From the surface, it certainly looks largely analogous to the situation with propellers in water propulsion technology. If you have lots of power available, it might be a good idea to spread it out between more than just one propeller. Two is always good for redundancy anyway, but three or four is a good way to overcome the hydrodynamic limitations inherent in a propeller - better than attempting to build a bigger single propeller. Hence, lots of cheap warships out there with just a single prop, but mostly two-prop ships, whereas a really big ship would be built with three or four until the middle of the 20th century at least.

Never mind analogies, tho. The Stargazer design makes intuitive sense: it represents the last gasps of an outdated technology at a time when the Excelsior class propulsion tech is already being introduced, and quite plausibly the only way to compete with "better" and "bigger" is by attempting "more".

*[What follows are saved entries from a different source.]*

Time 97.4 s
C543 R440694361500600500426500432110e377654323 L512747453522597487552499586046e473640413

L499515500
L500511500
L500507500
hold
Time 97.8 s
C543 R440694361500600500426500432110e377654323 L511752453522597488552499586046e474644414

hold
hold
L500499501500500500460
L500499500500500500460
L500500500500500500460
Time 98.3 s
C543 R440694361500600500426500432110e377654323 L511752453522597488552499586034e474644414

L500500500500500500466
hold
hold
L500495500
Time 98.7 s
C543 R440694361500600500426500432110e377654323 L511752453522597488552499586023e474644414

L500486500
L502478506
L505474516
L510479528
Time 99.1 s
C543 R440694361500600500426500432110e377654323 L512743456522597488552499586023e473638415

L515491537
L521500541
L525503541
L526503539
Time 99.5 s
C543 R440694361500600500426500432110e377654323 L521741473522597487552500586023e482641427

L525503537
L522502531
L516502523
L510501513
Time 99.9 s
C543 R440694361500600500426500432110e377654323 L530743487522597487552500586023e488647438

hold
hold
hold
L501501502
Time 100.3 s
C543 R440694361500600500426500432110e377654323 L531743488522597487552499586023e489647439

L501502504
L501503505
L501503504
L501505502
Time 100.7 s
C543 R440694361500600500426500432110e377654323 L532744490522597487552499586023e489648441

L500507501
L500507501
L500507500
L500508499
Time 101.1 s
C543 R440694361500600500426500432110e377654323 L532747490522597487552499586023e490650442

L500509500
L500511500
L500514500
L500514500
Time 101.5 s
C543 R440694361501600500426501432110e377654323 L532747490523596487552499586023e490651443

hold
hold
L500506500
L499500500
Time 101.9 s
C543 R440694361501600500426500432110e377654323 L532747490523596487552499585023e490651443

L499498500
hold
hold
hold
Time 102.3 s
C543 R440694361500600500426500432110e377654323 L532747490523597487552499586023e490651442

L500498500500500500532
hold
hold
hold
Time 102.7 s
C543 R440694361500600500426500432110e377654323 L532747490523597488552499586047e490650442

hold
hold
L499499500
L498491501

That sort of thinking shines through elsewhere as well. The ship has two impulse assemblies of Constitution design, again more instead of better. The saucer is thicker than the Constitution one, with weird things leaking out from the seams and ruining the lines. There are even two bridge superstructures, one upside down at the bottom. It's Constitution tech taken to the very limits, and then some - the end of one well-traveled road.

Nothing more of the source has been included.